Шрифт:
Интервал:
Закладка:
Мы позавтракали в гостеприимной американской офицерской столовой, я думаю, что Ивонна давно так хорошо не ела. Мы сели на ночной поезд в Париж (сообщение еще затруднено), и я сразу поехала домой. Дом на улице Берри нашла почти нетронутым. Жансен припрятал ценные предметы, еще не возвращенные, и я с любовью ходила из комнаты в комнату.
Одна моя подруга издевается надо мной: по ее словам, я так люблю свой дом, что никогда его не покину даже на несколько часов, прежде чем не пройду по всем комнатам, особенно в библиотеку, убедиться, что все на месте. Обожаю принимать друзей, но еще больше люблю оставаться одна. В ящике стола я нашла план новой отделки дома, составленный немецким архитектором, в ужасном стиле Луи-Филиппа; это доказывало, что он собирался здесь жить. Соседний ящик был наполнен карточками с именами тех, кто обедал в моем доме во время оккупации. Некоторых я очень хорошо знала, после встречала в ресторанах или на коктейлях, но ни один из них не получил больше приглашения в мой дом.
К счастью, мой дом находился под покровительством американцев, и во дворе стояли джипы, непрерывно входили и выходили офицеры. Энджи и его коллеги прожили под моей крышей вплоть до отъезда в США. Слуги спрятали мою кровать, так что никто в ней не спал. В глубине сада они зарыли американские и английские мундиры, оставленные в доме моими гостями в начале войны. Немцы, пока были в доме, запретили моему привратнику и всем, кто меня знал, проникать на его территорию. Привратник, русский, обладающий нансеновским паспортом и тщетно пытавшийся получить французский, жил в страхе, видя попытки немцев заняться тут садоводством. Но однажды вечером, воспользовавшись отсутствием нежеланных гостей, он сумел проскользнуть в сад, выкопать опасные предметы и передать их Сопротивлению. Наконец немцы ушли без предупреждения, посреди ночи, унесли все электрическое оборудование, но не взяли ни одного ценного предмета и оставили дверь открытой настежь.

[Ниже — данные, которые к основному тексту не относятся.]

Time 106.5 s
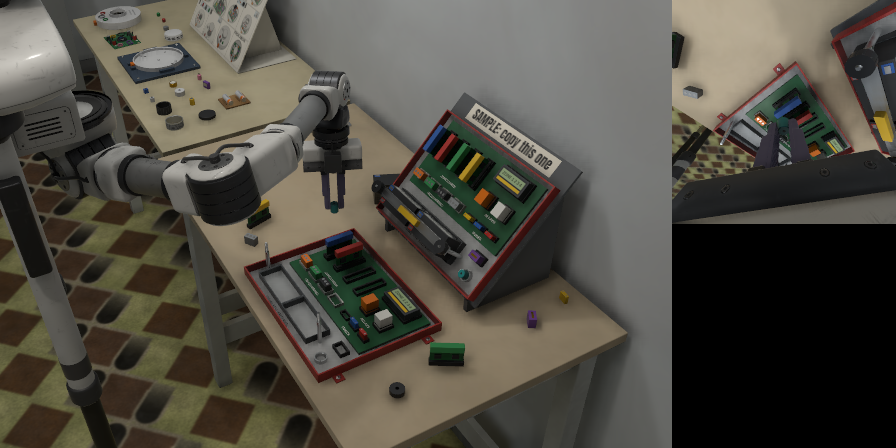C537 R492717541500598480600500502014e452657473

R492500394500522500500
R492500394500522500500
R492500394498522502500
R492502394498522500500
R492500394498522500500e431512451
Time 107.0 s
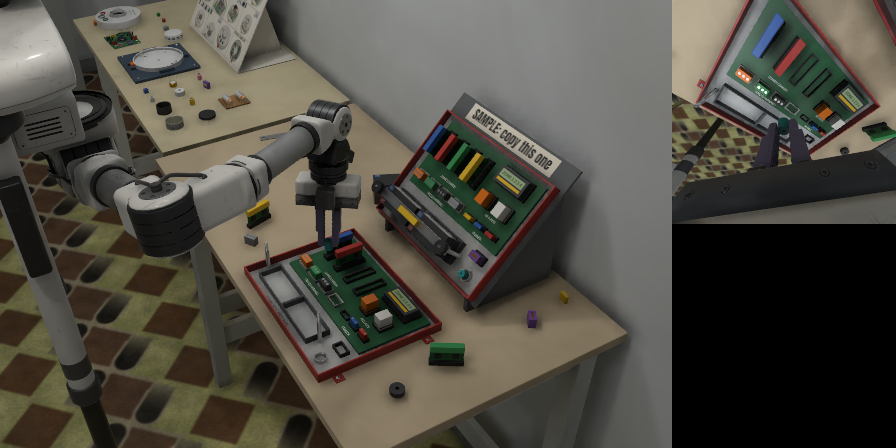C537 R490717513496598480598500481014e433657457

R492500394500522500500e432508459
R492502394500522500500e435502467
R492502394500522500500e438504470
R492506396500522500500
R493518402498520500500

Я попросила Ивонну никого не предупреждать о моем возвращении. На витрине все еще сидели большие сфинксы Людовика XIV, украшавшие фасад в течение всей войны. Что меня поразило, так это длинная вереница американских солдат, которые спокойно ждали своей очереди зайти в магазин. Что это за новая форма оккупации? Я попыталась пробиться через эту толпу, а они решили, что хочу пролезть без очереди!

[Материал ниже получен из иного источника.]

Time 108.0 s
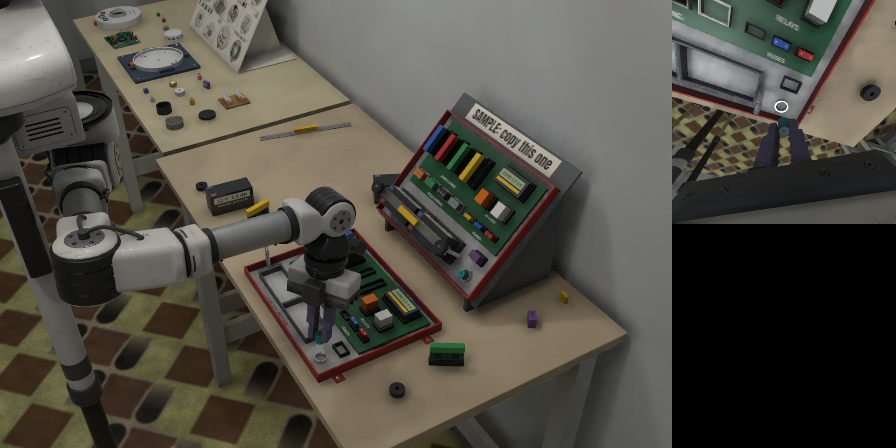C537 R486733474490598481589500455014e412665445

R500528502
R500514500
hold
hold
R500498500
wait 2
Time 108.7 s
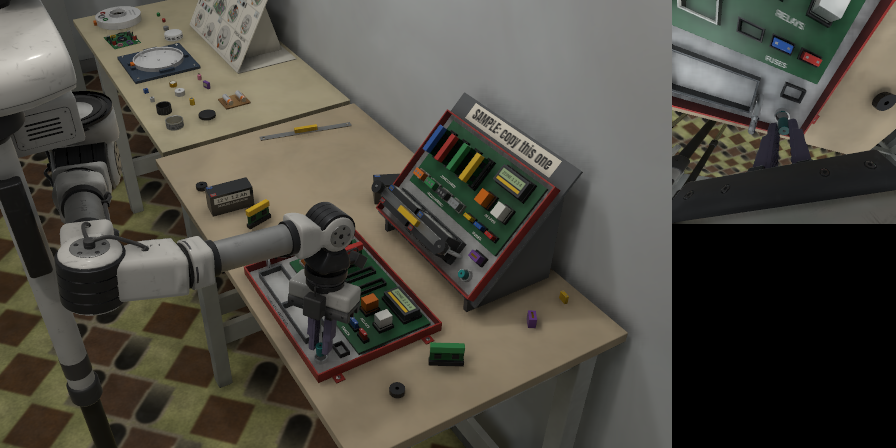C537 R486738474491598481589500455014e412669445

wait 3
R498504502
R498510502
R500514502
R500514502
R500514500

Я призналась молодой продавщице, что ничего не понимаю, а она объяснила: «Американские солдаты стоят в очереди, чтобы привезти домой подарки. В основном покупают духи». Моряки требовали шляпы, чтобы подарить своим матерям; один, самый молодой, почти подросток, хотел, чтобы им занялись в первую очередь: его мать умирает, и пусть шляпа из Парижа прибудет вовремя.
Приехав, я сразу почувствовала себя так, словно никогда не уезжала. Меня окружали знакомые лица с теми же дружескими улыбками. Некоторые, конечно, казались немного похудевшими, постаревшими. Фирма потихоньку двигалась своим путем в годы моего отсутствия, производя не особенно много, но и не слишком мало. Этим я обязана настойчивости и смелости тех, на кого переложила ответственность, и такое отношение к делу меня глубоко тронуло. Я решила, ни в коем случае не затрагивая ничьих чувств, все же быстро изгнать некрасивость одежды и мерзость шляпок.
Одежда была слишком короткая, силуэт чересчур квадратный. Шляпы, возможно, происходят из тюрбана, который я так часто носила, но превратились в чудовищных кобр, сгрудившихся вокруг огромного пиршества: извиваются необъятными волнами, оставляя лицо несчастной женщины внизу, как воспоминание.
Главное – разобраться, с чего начинать, как собрать стрелы, упавшие на землю три года назад, и направить их точно к новой цели.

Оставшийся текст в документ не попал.